Tomorrow is the feast of Palm Sunday, when Christians commemorate the triumphal entry of Jesus into Jerusalem. The crowds that greeted Christ are said to have carpeted his path with palm fronds, symbols of joy and victory in Jewish tradition.
According to Roy Vickery's excellent Dictionary of Plant Lore, Christians in many parts of Europe traditionally used willow as a substitute for palm when decorating their churches on Palm Sunday. The species most often used was Salix caprea, commonly known as pussy willow, goat willow or great sallow. Apparently the tradition has all but died out in England, now that "real" palm fronds can be obtained fairly easily. I'm not sure whether the use of willow still continues on the continent.
Here's a quote from 1530, attributed to Palsgr. Bulleyn, which I found in the OED:
"Palme, the yellow that groweth on wyllowes"
Pussy willow is still known as "palm" in some parts of Britain and Europe. One of my Flickr contacts tells me that Germans call it palmkätzchen, which literally translates as "palm cat". Perhaps Simon can tell us what it's called in Hungary...
The link between willow and palm is not without biblical precedent. In the Old Testament, the book of Leviticus states "And you shall take on the first day the fruit of splendid trees, branches of palm trees and boughs of leafy trees and willows of the brook, and you shall rejoice before the Lord your God seven days."
Elsewhere in the British Isles, yew was used in place of palm, giving rise to the feast's alternative name "Yew Sunday". Roy Vickery says that the practice was widespread in Ireland, where many Irish speakers know Palm Sunday as Domhnach an Iuir.

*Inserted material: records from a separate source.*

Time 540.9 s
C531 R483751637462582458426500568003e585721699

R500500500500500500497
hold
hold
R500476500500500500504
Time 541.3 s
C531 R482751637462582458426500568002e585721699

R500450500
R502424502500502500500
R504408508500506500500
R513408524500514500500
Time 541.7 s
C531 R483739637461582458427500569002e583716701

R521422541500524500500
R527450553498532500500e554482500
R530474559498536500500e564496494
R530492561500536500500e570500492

In Flora Britannica, Richard Mabey states that yew was also widely used in England, particularly in years when the date of Palm Sunday was too late to permit flowering willow branches to be gathered. A shortage of willow catkins was more likely to have been a problem in southern counties, where the flowering season begins and ends a few weeks earlier than in the north.
According to the OED, yew was traditionally known as "palm" in parts of Kent. In illustration, the dictionary cites a pub in Woodnesborough called 'The Palm Tree' which, in 1887, was said to "bear for its sign a clipped yew tree."
Incidentally, there's a pub near my home in Sheffield called The Palm Tree Tavern, but I've no idea how it got its name!
This is my contribution to Festival of the Trees 10.